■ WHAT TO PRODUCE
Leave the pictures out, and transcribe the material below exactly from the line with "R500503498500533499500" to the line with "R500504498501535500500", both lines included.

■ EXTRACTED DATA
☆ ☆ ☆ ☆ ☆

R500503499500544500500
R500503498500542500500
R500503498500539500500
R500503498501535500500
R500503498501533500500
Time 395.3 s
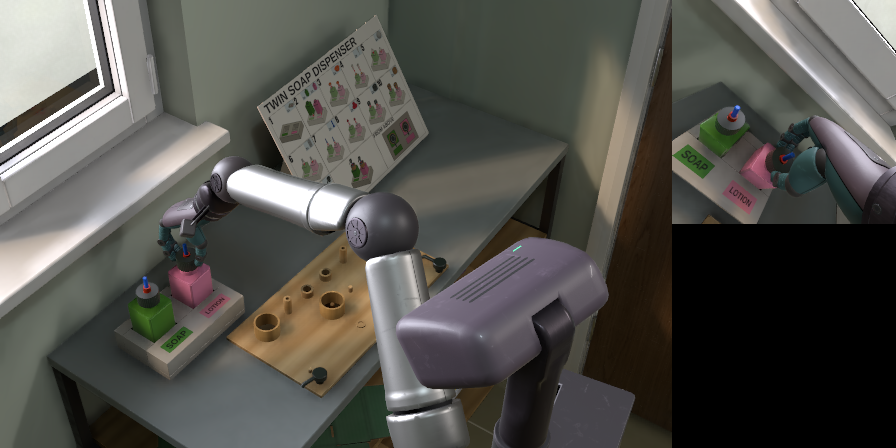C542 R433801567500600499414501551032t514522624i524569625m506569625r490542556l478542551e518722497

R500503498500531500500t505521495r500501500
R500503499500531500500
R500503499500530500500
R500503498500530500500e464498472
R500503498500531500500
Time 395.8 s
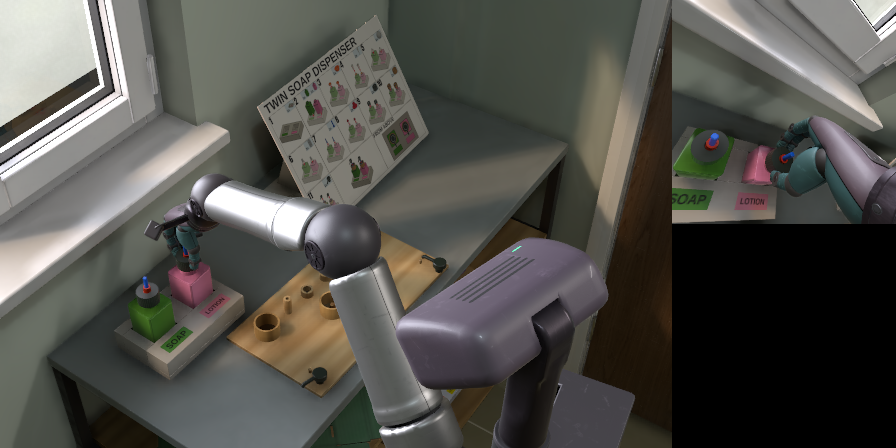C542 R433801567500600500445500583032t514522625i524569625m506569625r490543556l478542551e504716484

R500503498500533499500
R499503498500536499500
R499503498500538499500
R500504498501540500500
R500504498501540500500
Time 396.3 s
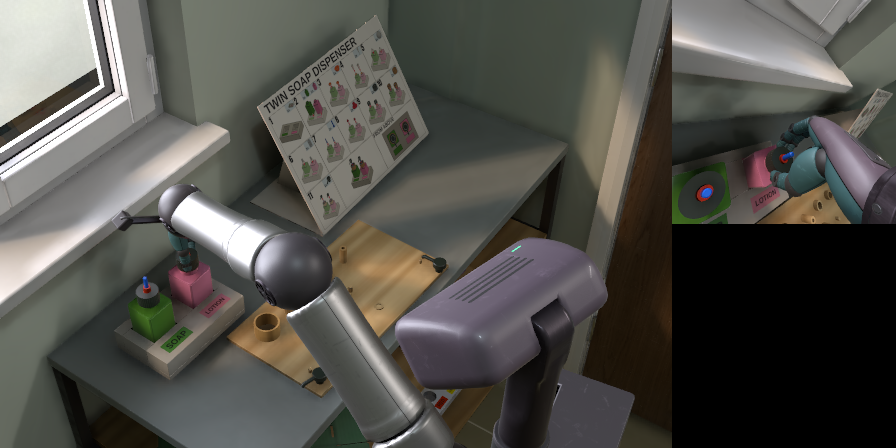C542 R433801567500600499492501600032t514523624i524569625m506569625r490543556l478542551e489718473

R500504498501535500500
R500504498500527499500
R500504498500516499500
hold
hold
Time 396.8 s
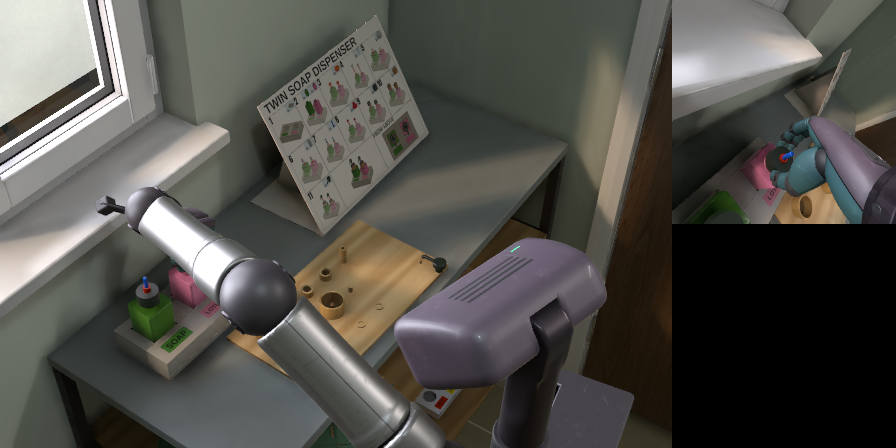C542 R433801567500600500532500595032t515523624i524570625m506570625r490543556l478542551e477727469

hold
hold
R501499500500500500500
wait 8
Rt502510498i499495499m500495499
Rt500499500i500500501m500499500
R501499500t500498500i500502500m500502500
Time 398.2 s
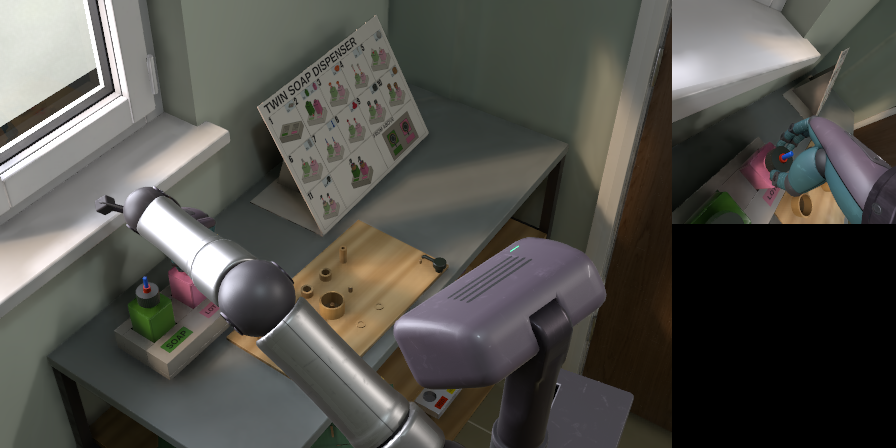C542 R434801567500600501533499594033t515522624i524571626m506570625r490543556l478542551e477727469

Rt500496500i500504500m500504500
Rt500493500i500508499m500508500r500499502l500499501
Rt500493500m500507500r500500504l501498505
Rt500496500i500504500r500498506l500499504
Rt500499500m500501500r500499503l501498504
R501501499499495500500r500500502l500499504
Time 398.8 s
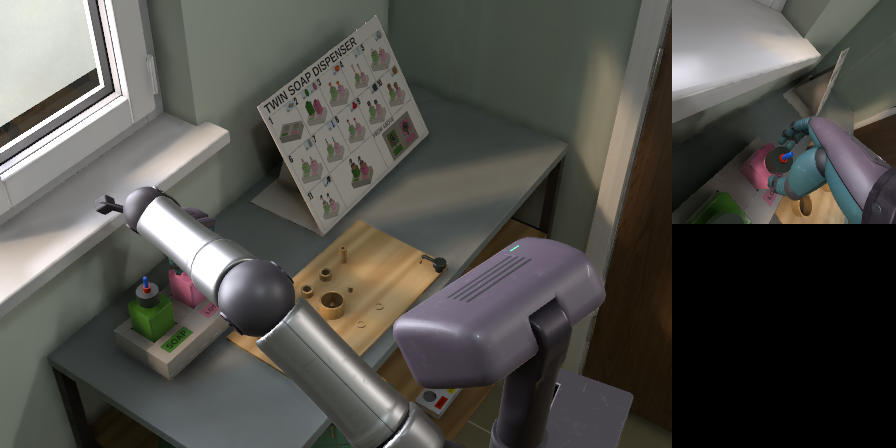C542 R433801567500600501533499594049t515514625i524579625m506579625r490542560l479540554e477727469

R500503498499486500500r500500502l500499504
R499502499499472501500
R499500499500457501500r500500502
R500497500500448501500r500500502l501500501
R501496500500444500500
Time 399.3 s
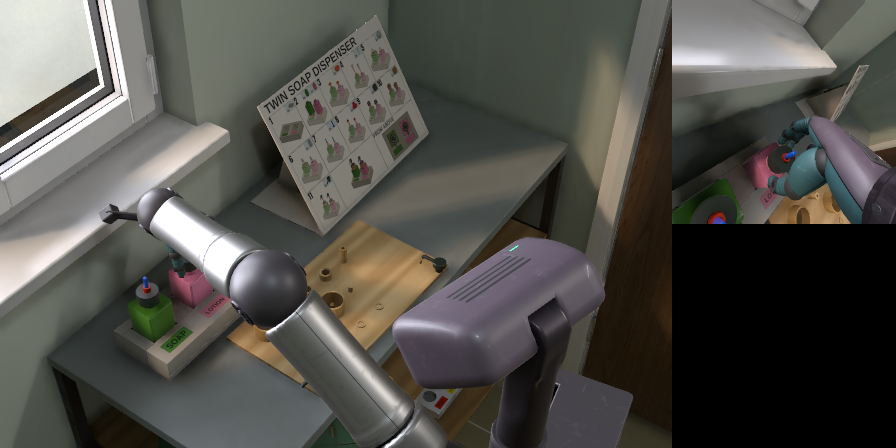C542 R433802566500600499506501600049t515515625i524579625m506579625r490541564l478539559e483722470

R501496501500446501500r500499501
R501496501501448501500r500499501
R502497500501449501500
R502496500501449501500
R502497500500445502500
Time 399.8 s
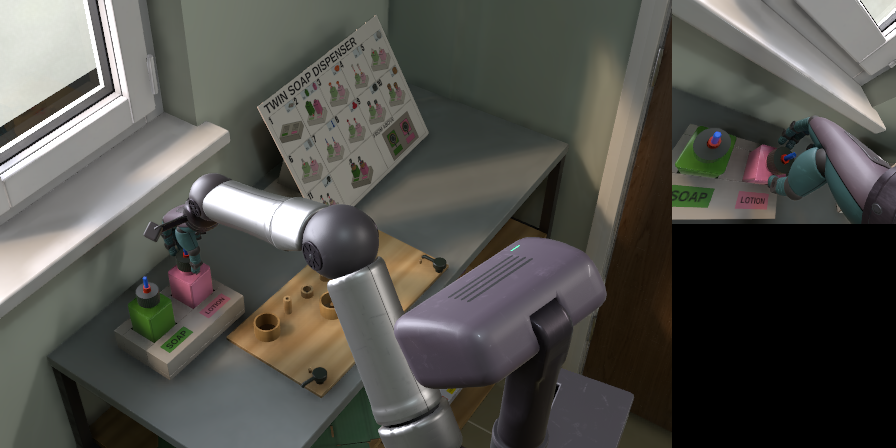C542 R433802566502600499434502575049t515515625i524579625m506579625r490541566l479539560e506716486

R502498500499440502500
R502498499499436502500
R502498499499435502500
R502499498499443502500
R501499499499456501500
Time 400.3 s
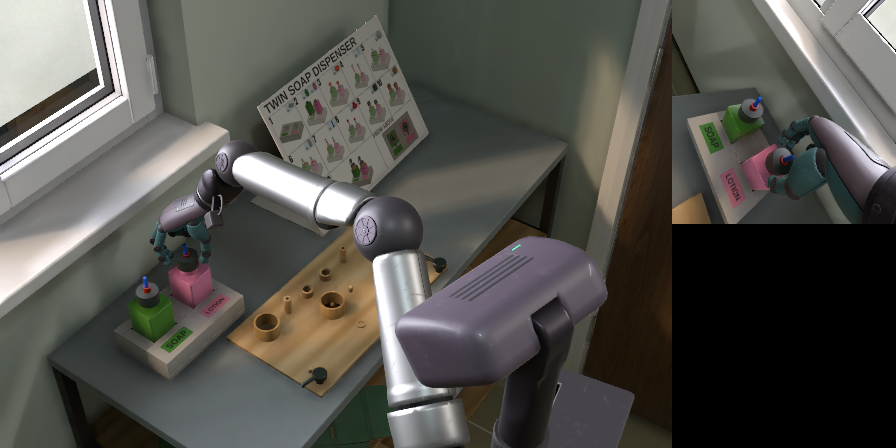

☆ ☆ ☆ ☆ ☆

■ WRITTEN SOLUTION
R500503498500533499500
R499503498500536499500
R499503498500538499500
R500504498501540500500
R500504498501540500500
Time 396.3 s
C542 R433801567500600499492501600032t514523624i524569625m506569625r490543556l478542551e489718473

R500504498501535500500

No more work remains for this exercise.